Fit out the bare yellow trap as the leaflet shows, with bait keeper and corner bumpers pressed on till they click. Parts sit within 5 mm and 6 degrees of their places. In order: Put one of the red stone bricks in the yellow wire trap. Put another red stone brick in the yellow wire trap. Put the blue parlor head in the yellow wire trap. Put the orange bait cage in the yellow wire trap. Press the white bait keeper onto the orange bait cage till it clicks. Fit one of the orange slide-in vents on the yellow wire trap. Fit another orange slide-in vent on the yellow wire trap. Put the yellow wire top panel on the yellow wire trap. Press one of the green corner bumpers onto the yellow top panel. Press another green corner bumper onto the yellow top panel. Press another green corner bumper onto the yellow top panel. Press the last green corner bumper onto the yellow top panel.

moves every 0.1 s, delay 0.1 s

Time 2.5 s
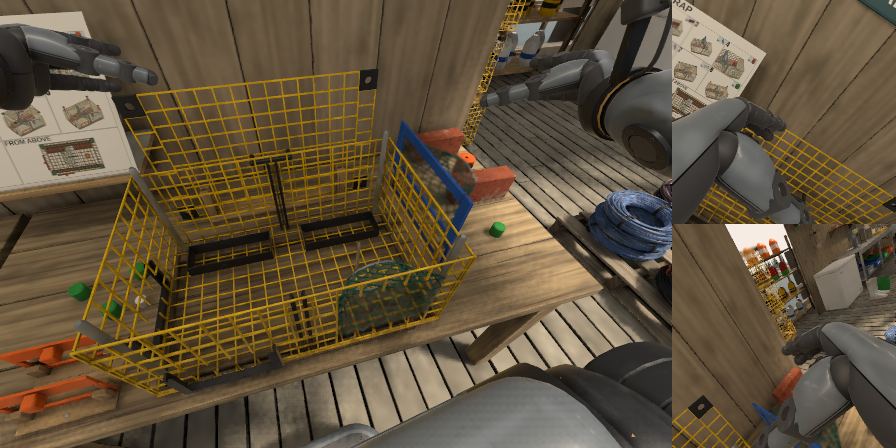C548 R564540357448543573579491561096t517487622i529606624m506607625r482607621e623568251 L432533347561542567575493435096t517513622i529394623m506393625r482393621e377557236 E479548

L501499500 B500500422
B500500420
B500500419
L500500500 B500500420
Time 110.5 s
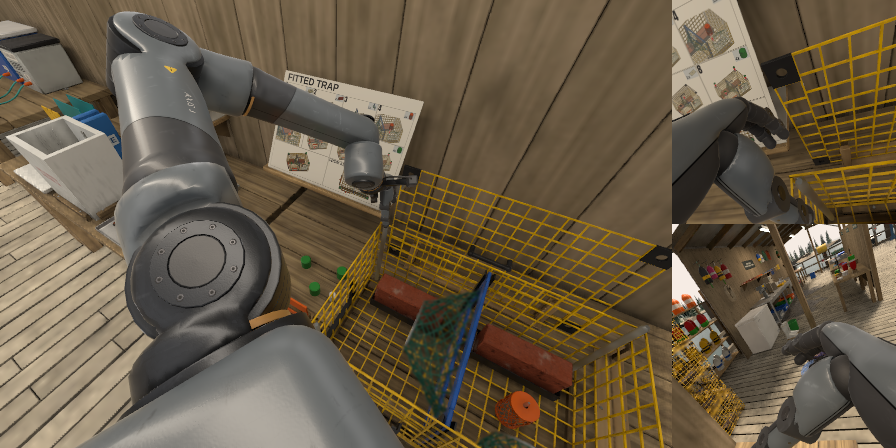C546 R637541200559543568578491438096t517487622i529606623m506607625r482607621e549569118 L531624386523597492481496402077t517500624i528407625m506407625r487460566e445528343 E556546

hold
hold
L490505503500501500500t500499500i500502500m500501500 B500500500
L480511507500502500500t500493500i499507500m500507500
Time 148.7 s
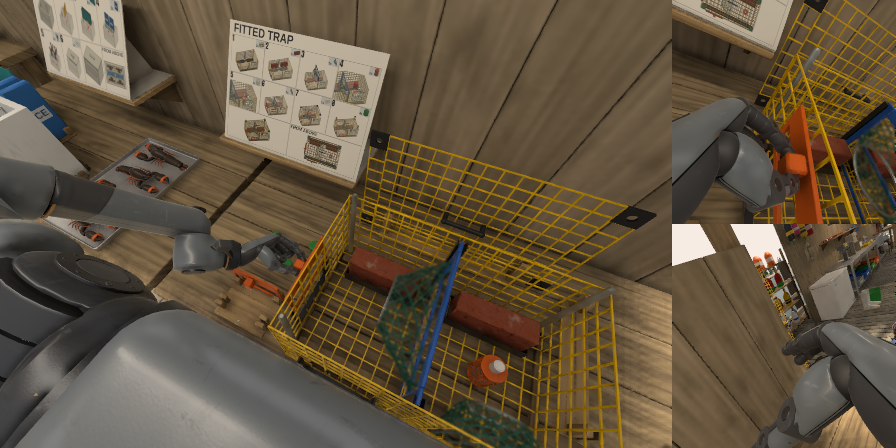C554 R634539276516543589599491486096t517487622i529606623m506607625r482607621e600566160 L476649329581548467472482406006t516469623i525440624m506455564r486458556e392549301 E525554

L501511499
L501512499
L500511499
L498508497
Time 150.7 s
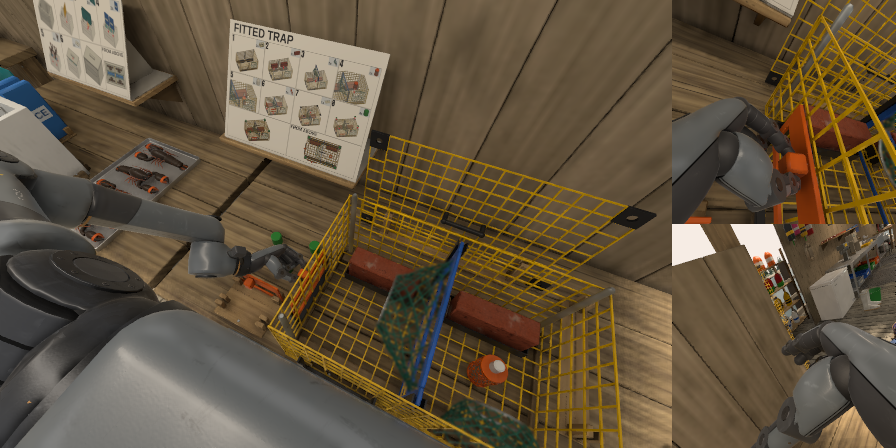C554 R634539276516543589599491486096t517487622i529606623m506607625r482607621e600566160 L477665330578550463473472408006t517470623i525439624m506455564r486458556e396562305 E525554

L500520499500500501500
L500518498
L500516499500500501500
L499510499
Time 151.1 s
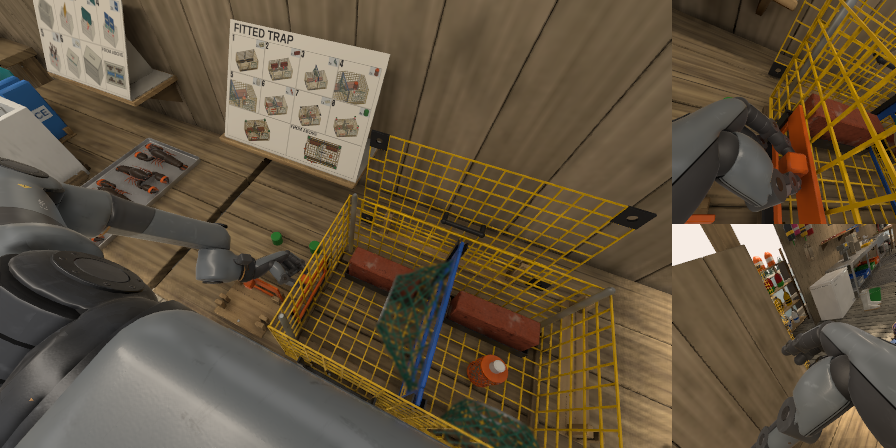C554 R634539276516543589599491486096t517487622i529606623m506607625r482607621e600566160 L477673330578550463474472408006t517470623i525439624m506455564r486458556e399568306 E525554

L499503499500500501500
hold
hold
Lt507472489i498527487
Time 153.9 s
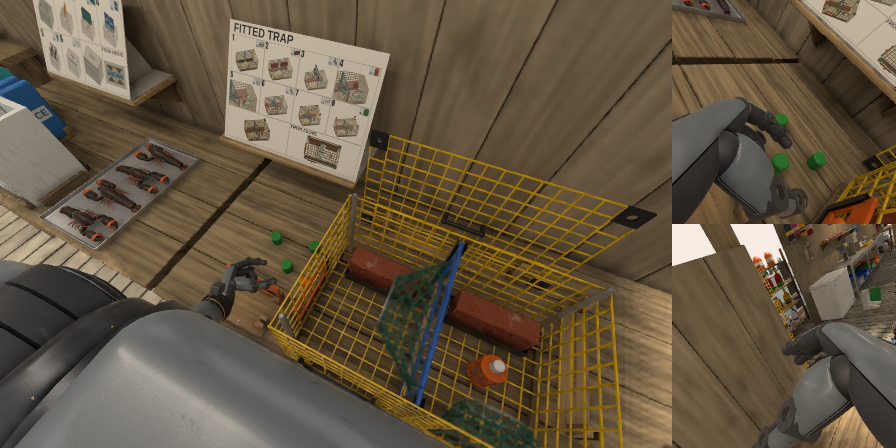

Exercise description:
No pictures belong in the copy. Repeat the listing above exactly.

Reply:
Fit out the bare yellow trap as the leaflet shows, with bait keeper and corner bumpers pressed on till they click. Parts sit within 5 mm and 6 degrees of their places. In order: Put one of the red stone bricks in the yellow wire trap. Put another red stone brick in the yellow wire trap. Put the blue parlor head in the yellow wire trap. Put the orange bait cage in the yellow wire trap. Press the white bait keeper onto the orange bait cage till it clicks. Fit one of the orange slide-in vents on the yellow wire trap. Fit another orange slide-in vent on the yellow wire trap. Put the yellow wire top panel on the yellow wire trap. Press one of the green corner bumpers onto the yellow top panel. Press another green corner bumper onto the yellow top panel. Press another green corner bumper onto the yellow top panel. Press the last green corner bumper onto the yellow top panel.

moves every 0.1 s, delay 0.1 s

Time 2.5 s
C548 R564540357448543573579491561096t517487622i529606624m506607625r482607621e623568251 L432533347561542567575493435096t517513622i529394623m506393625r482393621e377557236 E479548

L501499500 B500500422
B500500420
B500500419
L500500500 B500500420
Time 110.5 s
C546 R637541200559543568578491438096t517487622i529606623m506607625r482607621e549569118 L531624386523597492481496402077t517500624i528407625m506407625r487460566e445528343 E556546

hold
hold
L490505503500501500500t500499500i500502500m500501500 B500500500
L480511507500502500500t500493500i499507500m500507500
Time 148.7 s
C554 R634539276516543589599491486096t517487622i529606623m506607625r482607621e600566160 L476649329581548467472482406006t516469623i525440624m506455564r486458556e392549301 E525554

L501511499
L501512499
L500511499
L498508497
Time 150.7 s
C554 R634539276516543589599491486096t517487622i529606623m506607625r482607621e600566160 L477665330578550463473472408006t517470623i525439624m506455564r486458556e396562305 E525554

L500520499500500501500
L500518498
L500516499500500501500
L499510499
Time 151.1 s
C554 R634539276516543589599491486096t517487622i529606623m506607625r482607621e600566160 L477673330578550463474472408006t517470623i525439624m506455564r486458556e399568306 E525554

L499503499500500501500
hold
hold
Lt507472489i498527487
Time 153.9 s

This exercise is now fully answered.